Zwraca się w nim uwagę, że na 36 spraw tylko jedna została zwrócona policji w celu usunięcia uchybień, kolejna jest rozważana. W innych przypadkach protokoły trafiły do sądów w formie aktów oskarżenia.
"Proces Krymski" ustalił, że w 10 przypadkach wszczęto „sprawy” za publikowanie informacji i opinii na portalach społecznościowych, w co najmniej 7 – za pojedyncze pikiety lub „demonstracje” antywojennych plakatów, co najmniej trzy osoby z Krymu zostały ukarane grzywną za wypowiadanie się na temat wojny.
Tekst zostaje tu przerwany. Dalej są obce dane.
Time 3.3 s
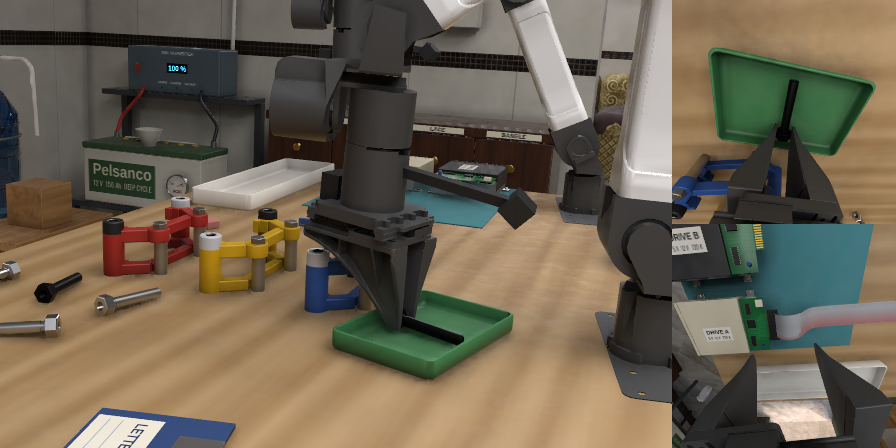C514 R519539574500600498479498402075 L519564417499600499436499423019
Prawnicy z "Procesu Krymskiego" zauważają, że akcje sądów okupacyjnych na podstawie artykułu o „dyskredytowaniu rosyjskich sił zbrojnych” mają szereg cech „pojedynczego, systematycznego i politycznie umotywowanego prześladowania z rażącymi i licznymi naruszeniami podstawowych standardów dostępu do sprawiedliwego wymiaru sprawiedliwości i bezstronność procesu”.